Gdy masz siedemnaście lat, a za sobą debiut, pierwszego gola oraz pierwszą asystę na szczeblu centralnym, wydaje się, że piłkarski świat stoi przed tobą otworem. Tak może pomyśleć Jakub Bieroński, młody pomocnik Podbeskidzia, którego dopiero poznają kibice, nie tyle swoi, co ci poza obrębem miasta Bielsko-Biała.

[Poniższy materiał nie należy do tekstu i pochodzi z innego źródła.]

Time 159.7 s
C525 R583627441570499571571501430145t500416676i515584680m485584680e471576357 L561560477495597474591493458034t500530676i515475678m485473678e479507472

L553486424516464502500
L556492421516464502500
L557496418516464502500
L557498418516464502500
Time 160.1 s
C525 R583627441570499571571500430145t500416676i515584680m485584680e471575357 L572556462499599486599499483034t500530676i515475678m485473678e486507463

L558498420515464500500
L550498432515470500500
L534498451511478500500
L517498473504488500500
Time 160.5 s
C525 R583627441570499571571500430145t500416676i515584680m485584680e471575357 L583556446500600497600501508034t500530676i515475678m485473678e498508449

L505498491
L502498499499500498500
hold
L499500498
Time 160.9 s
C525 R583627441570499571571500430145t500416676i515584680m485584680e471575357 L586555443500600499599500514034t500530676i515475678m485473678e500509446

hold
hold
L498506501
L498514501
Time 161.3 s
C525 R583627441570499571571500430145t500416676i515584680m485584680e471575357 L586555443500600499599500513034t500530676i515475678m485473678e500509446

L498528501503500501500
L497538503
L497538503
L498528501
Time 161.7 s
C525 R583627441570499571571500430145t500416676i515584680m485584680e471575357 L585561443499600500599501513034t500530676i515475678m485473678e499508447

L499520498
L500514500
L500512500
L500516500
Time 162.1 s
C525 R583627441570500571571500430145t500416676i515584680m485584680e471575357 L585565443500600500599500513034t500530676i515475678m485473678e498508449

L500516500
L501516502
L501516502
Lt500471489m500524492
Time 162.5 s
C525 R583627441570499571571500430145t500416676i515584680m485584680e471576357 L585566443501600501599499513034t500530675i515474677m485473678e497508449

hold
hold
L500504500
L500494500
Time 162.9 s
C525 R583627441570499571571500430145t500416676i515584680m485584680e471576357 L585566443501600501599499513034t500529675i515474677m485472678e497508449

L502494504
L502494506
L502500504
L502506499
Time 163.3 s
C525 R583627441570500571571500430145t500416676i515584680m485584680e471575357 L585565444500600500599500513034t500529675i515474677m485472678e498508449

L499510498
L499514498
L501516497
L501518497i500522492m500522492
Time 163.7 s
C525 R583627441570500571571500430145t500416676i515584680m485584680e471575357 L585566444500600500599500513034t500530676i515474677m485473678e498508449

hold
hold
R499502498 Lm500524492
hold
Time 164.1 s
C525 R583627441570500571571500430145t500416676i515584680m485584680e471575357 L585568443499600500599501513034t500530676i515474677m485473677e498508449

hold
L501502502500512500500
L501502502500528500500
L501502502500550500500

Bo fanom bielskiego zespołu mógł zapaść w pamięci już w poprzednim sezonie, kiedy debiutował w zespole seniorów "Górali". Dostał szansę przeciwko Rakowowi Częstochowa, następnie zaliczył epizody w starciu z Chojniczanką Chojnice oraz Chrobrym Głogów. Swoje pięć minut - i to dosłownie, a nie w przenośni - ma po przerwie pandemicznej tego sezonu. Z Olimpią Grudziądz strzelił pięknego gola, czym zapisał się w pamięci większej grupie fanów. Z kolei z Radomiakiem Radom popisał się efektowną asystą do Łukasza Sierpiny.
- Cieszę się, że mam w zespole starszych kolegów, którzy pomagają mi w sprawnej aklimatyzacji na pierwszoligowych boiskach. Każde udane zagranie, czy bramka z pewnością pomagają mi podbudować się. Muszę jednak zachować pokorę. Gram po to, by pomagać drużynie. Mam nadzieję, że razem uda nam się osiągnąć wspólny cel. Nie zagrałem nie wiadomo ilu meczów, żeby być przykładem dla innych wychowanków akademii. Na pewno każdy młody chłopak marzy o grze w pierwszym zespole. Ja po prostu udowadniam, że jeśli bardzo czegoś chcesz, to możesz to osiągnąć - mówi Bieroński, od którego aż bije pokorą.